Moroco Jamie A, Jacome Alvaro Sebastian Vaca, Beltran Pierre Michel Jean, Reiter Andrew, Mundorff Charlie, Guttman Miklos, Morrow Jeff, Coales Stephen, Mayne Leland, Hamuro Yoshitomo, Carr Steven A, Papanastasiou Malvina
Broad Institute of MIT & Harvard, Cambridge, Massachusetts, USA.
Department of Medicinal Chemistry, University of Washington, Seattle, Washington, USA.
Mol Cell Proteomics. 2025 Feb;24(2):100904. doi: 10.1016/j.mcpro.2025.100904. Epub 2025 Jan 7.
Despite the widespread use of MS for hydrogen/deuterium exchange measurements, no systematic, large-scale study has been conducted to compare the observed exchange rates in protein-derived, unstructured peptides measured by MS to the predicted exchange rates calculated from NMR-derived values and how neighboring residues and post-translational modifications influence those exchange rates. In this study, we sought to test the accuracy of predicted values by performing hydrogen exchange measurements on whole cell digests to generate an unbiased dataset of 563 unique peptides derived from naturally occurring protein sequences. A remarkable 97% of observed exchange rates of peptides are within two-fold of predicted values. Using fully deuterated controls, we found that for approximately 50% of the peptides, the amino acid sequence and, consequently, the intrinsic exchange rate, are the primary contributors to back exchange. A meta-analysis of the remaining physicochemical properties of peptides revealed multiple features that contribute either positively or negatively to back exchange discrepancies. Employing our workflow for comparable measurements on synthetic peptide mixtures containing post-translational modifications, and their unmodified counterparts, we show that lysine acetylation has a strong effect on the observed exchange rate, whereas serine/threonine phosphorylation does not. Our automated workflow enables high-throughput determination of exchange rates in complex biological peptide mixtures with diverse properties.

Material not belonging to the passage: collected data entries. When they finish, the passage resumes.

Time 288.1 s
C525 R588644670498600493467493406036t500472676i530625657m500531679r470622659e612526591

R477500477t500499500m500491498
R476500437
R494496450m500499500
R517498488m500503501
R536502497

尽管质谱(MS)在氢/氘交换测量中得到了广泛应用,但尚未进行系统的大规模研究,以比较通过质谱测量的蛋白质衍生无结构肽中观察到的交换率与根据核磁共振(NMR)衍生值计算出的预测交换率,以及相邻残基和翻译后修饰如何影响这些交换率。在本研究中,我们试图通过对全细胞消化物进行氢交换测量来测试预测值的准确性,以生成一个由563个源自天然蛋白质序列的独特肽组成的无偏数据集。肽的观察到的交换率中,有高达97%在预测值的两倍以内。使用完全氘代的对照,我们发现,对于大约50%的肽来说,氨基酸序列以及因此的内在交换率是反向交换的主要贡献因素。对肽的其余物理化学性质进行的荟萃分析揭示了多个对反向交换差异有正向或负向贡献的特征。利用我们的工作流程对含有翻译后修饰的合成肽混合物及其未修饰对应物进行可比测量,我们表明赖氨酸乙酰化对观察到的交换率有很强的影响,而丝氨酸/苏氨酸磷酸化则没有。我们的自动化工作流程能够高通量测定具有不同性质的复杂生物肽混合物中的交换率。